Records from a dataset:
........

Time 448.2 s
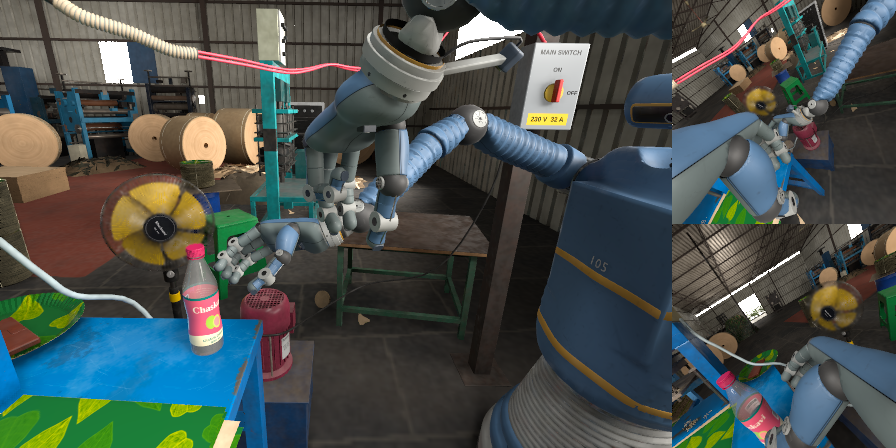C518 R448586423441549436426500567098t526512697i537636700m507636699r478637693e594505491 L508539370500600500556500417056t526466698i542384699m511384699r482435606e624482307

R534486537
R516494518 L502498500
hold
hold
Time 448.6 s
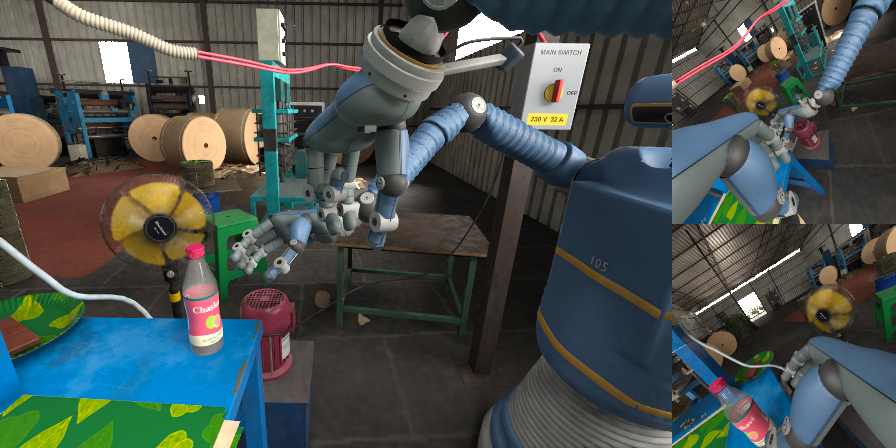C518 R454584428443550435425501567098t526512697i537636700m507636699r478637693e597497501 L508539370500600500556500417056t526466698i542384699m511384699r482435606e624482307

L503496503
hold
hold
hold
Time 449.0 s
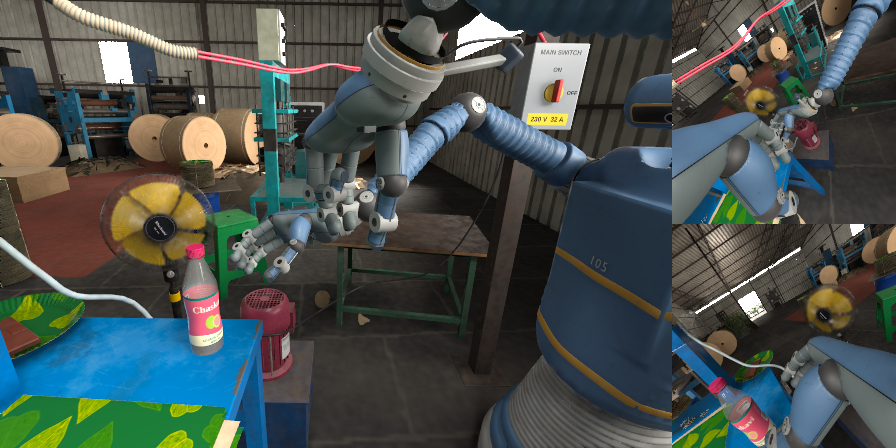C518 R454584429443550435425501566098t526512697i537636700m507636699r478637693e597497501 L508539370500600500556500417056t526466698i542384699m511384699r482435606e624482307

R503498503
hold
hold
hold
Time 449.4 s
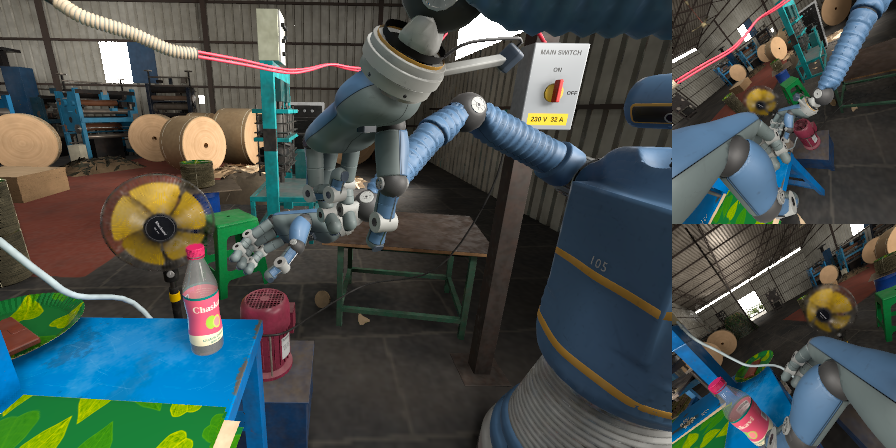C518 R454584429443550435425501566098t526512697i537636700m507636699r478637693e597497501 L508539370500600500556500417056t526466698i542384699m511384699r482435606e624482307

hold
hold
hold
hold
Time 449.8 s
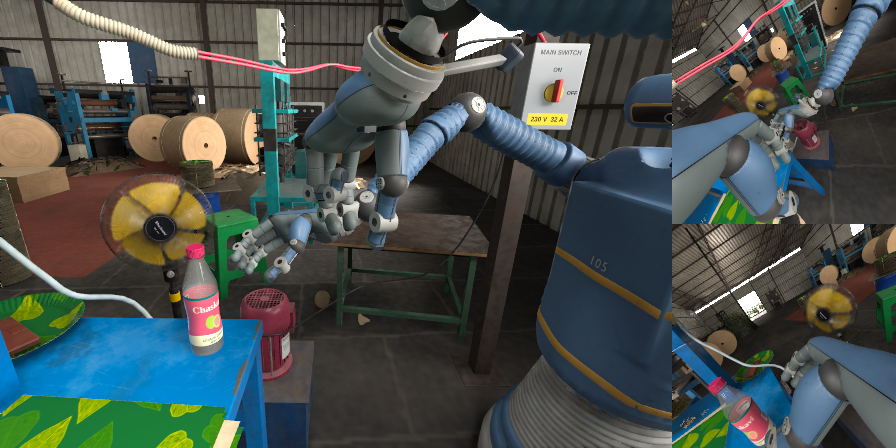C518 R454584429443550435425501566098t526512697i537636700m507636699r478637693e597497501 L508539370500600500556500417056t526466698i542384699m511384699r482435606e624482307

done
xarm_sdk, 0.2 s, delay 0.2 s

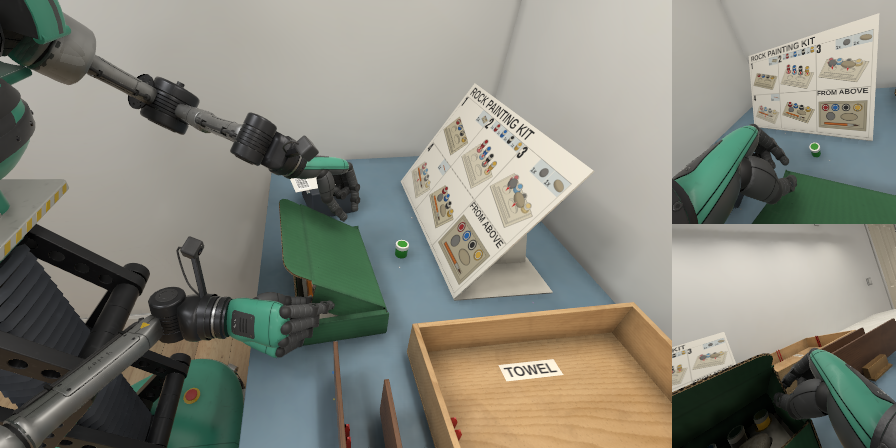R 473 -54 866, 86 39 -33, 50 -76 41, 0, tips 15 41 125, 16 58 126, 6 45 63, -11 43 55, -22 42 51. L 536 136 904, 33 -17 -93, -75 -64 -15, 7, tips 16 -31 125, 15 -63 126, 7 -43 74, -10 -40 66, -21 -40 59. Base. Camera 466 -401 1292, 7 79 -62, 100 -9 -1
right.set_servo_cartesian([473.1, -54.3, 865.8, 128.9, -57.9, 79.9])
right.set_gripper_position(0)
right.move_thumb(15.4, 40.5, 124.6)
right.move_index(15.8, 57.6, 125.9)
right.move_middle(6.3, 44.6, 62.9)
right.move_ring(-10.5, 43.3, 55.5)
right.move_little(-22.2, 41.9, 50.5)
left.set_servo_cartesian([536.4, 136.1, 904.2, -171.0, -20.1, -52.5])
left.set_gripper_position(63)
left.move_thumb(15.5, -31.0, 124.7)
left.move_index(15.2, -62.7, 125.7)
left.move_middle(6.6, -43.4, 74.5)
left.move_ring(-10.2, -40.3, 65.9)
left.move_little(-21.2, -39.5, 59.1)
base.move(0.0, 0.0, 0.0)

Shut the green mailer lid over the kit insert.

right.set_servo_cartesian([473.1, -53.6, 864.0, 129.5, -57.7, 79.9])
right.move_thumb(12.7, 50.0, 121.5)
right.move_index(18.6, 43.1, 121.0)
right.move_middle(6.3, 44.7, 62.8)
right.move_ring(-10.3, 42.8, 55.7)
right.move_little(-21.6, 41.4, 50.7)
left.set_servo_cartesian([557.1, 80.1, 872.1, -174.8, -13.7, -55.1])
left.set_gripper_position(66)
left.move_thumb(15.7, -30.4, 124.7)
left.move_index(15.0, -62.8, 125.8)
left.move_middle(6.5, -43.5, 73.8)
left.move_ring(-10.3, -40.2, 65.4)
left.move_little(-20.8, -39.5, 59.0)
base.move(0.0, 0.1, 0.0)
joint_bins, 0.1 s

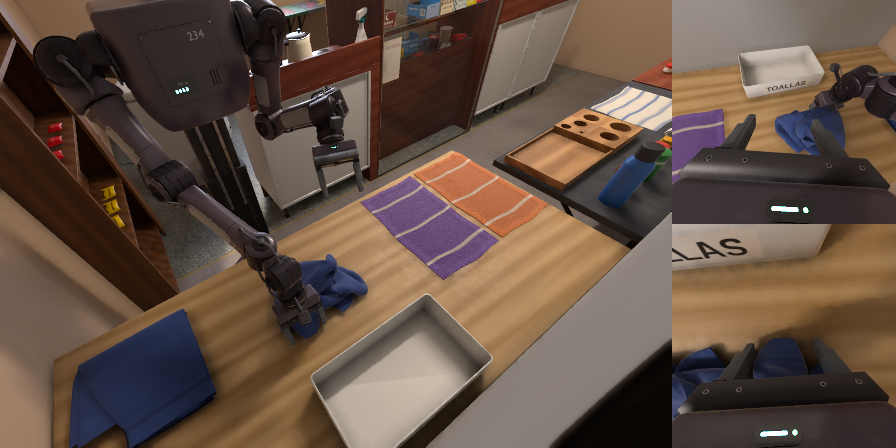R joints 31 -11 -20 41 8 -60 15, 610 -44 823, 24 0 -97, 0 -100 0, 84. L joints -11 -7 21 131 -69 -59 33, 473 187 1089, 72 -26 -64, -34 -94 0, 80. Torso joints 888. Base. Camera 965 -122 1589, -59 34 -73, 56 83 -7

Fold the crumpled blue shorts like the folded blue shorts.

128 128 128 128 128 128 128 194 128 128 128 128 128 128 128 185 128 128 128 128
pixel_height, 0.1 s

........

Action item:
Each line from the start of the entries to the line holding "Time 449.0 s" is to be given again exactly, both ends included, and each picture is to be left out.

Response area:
Time 448.2 s
C518 R448586423441549436426500567098t526512697i537636700m507636699r478637693e594505491 L508539370500600500556500417056t526466698i542384699m511384699r482435606e624482307

R534486537
R516494518 L502498500
hold
hold
Time 448.6 s
C518 R454584428443550435425501567098t526512697i537636700m507636699r478637693e597497501 L508539370500600500556500417056t526466698i542384699m511384699r482435606e624482307

L503496503
hold
hold
hold
Time 449.0 s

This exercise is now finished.